Sounds familiar to anyone? It should. Anyone who ever used a computer (I’ll hazard a guess that other PCs and operating systems have similar experiences) probably doesn’t even notice it anymore, seeing as it is such a common occurrence.

That’s not what I’m talking about, though. I’m talking to all of you corporate developers, team leaders and managers.

The Moral

In my experience many (perhaps most?) teams go through a frighteningly similar cycle whenever they estimate the cost of development on a feature, or a project.

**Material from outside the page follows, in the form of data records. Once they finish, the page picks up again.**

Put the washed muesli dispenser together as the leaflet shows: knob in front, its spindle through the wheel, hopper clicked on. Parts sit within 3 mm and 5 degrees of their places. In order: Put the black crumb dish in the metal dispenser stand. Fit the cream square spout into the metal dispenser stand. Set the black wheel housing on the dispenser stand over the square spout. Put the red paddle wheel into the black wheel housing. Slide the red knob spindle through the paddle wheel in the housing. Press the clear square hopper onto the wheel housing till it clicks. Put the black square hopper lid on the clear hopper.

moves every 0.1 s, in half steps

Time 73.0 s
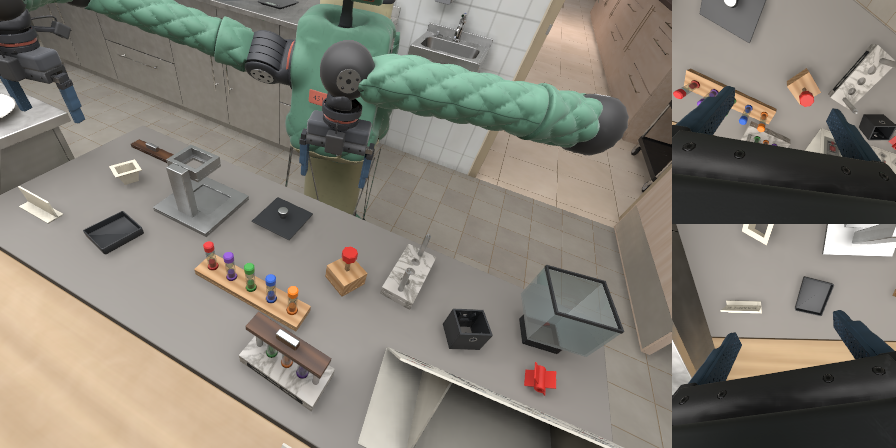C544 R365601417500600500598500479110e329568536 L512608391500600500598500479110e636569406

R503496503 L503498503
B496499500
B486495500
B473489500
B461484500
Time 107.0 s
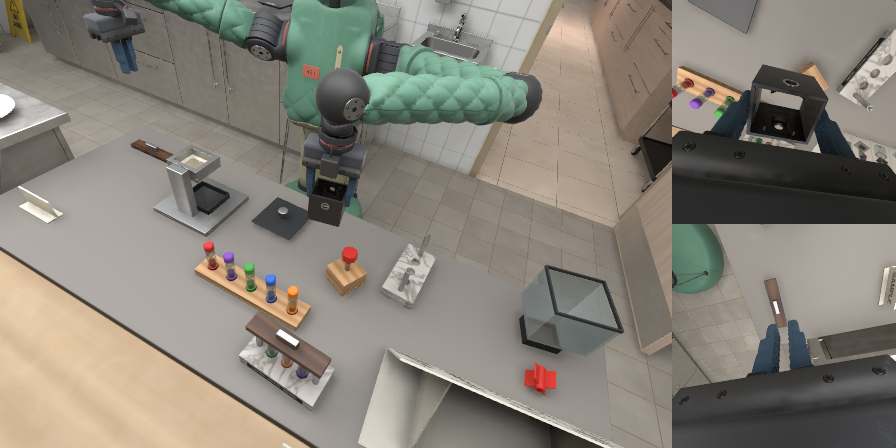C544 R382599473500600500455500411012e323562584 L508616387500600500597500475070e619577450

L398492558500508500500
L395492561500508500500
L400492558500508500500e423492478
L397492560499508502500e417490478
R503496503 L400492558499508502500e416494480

This is (all to often) my experience:

  1. The team spends some effort “calculating” the effort required to develop each feature. Usually, it seems like the same 10 seconds are spent, the results are equally optimistic, and just as “accurate”.
  2. The team makes their estimate (optimistic and inaccurate).
  3. Next, they start working on the problem. Soon enough, the team encounters the first problem they didn’t think of. The estimate goes up.
  4. This goes on several times, pushing the deadline into the slack assigned to development.
  5. Eventually, the team reaches some rhythm, and it seems like the team is on track. At least they report that they are.
  6. Towards the end, when the deadline is just around the corner. In what is sometimes called “Crunch-time”, or the “robustness” phase, the team keeps announcing “we’re almost done”, or “we’ll finish tomorrow”. This usually takes quite a bit more than a day, of course.
  7. Then they say that they’re done. Only they’re not. They completed part of the work – coding. “Testing? What’s that – that’s what QA are for. We meant done coding, not ready to deploy. What’s the matter with you?!?” It will take some more time before it actually is fit to let out in public.

And everybody is surprised.

That is what I don’t get. A computer, performing a copy, one of the simplest and straightforward tasks, can’t get the estimates right. And I was copying locally! And that was to another folder on the same disk (even the same logical drive).

How do you expect a human being, performing an act of research & development, doing something nobody did before (or at the very least not done by this human being, in this environment), to out-perform a computer?

I know managers and customers depend on these numbers. I suggest a 12 step program to deal with that. There are alternatives.

Welcome to the world of Agile development.

See you in the next post..

Assaf.

P.S. The next folder I had to copy, I used FastCopy. Took me less than half the time. Didn’t waste any of it on estimations.